Chua also said BARMM saw the largest poverty reduction of 17.4 percentage points, which reflected “the progress made on the peace process.”
“With stronger growth in the second half of 2021 as we further relax restrictions and increase the vaccination rate, we can expect poverty incidence to decrease,” Chua said.
Chua said in order to address the increase in the country’s poverty incidence, the Duterte administration must be able to restore jobs and bring more people out of poverty.
The government hopes to do this through the Economic Development Cluster’s 10-point policy agenda to further accelerate and sustain recovery.
The 10-point policy agenda covers the following areas: 1) metrics; 2) vaccination; 3) health-care capacity; 4) economy and mobility; 5) schooling; 6) domestic travel; 7) international travel; 8) digital transformation; 9) enacting a pandemic flexibility bill; and 10) medium-term preparation for a pandemic resilience.
“Covid-19 has tested our resolve to achieve the Ambisyon Natin 2040, but we will not waver in our goal to provide a better life for all Filipinos. We remain committed to building a stronger and more inclusive economy, where everyone, especially the poor, is provided equal opportunities to succeed,” Chua said.

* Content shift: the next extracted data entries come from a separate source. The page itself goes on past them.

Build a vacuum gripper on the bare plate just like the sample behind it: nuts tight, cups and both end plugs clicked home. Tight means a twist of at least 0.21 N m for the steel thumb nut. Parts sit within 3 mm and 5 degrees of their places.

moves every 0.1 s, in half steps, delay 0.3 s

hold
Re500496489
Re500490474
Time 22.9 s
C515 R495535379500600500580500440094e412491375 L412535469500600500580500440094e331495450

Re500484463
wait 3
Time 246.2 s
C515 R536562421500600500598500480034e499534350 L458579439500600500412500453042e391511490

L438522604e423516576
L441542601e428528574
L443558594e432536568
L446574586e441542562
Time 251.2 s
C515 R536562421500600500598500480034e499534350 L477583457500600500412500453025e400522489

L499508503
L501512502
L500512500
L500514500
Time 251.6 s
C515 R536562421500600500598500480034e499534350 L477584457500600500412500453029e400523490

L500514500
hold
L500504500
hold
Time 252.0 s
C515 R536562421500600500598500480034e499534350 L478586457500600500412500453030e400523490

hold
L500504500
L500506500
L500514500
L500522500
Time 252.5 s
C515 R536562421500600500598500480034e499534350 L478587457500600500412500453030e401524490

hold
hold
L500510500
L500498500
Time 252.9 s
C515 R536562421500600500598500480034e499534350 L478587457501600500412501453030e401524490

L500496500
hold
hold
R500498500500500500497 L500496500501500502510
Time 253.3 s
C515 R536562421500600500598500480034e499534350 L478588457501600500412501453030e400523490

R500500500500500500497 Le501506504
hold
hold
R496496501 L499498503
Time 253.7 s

“We end this year on track to an early recovery. Our growth prospects are encouraging. As we collectively strive towards our 2040 vision, the poor will be at the center of our recovery and development strategy. No one will be left behind,” he stressed.
Part of these efforts is the implementation of the PhilSys or the National ID program to provide every Filipino with a unique and digitalized proof of identity.
As of December 10 of this year, Chua said, 50 million Filipinos registered in Steps 1 and 2 of the National ID program.
The Land Bank of the Philippines also opened more than 6.7 million bank accounts among low-income registrants. This will help, Chua said, in moving closer to achieving a 100 percent financial inclusion at the family level.
Chua said a fully digital ID system would allow the government to more efficiently target beneficiaries for social protection programs and directly deposit cash assistance to their bank accounts.
This will also transform how the government delivers social and financial assistance and help lift more Filipinos out of poverty.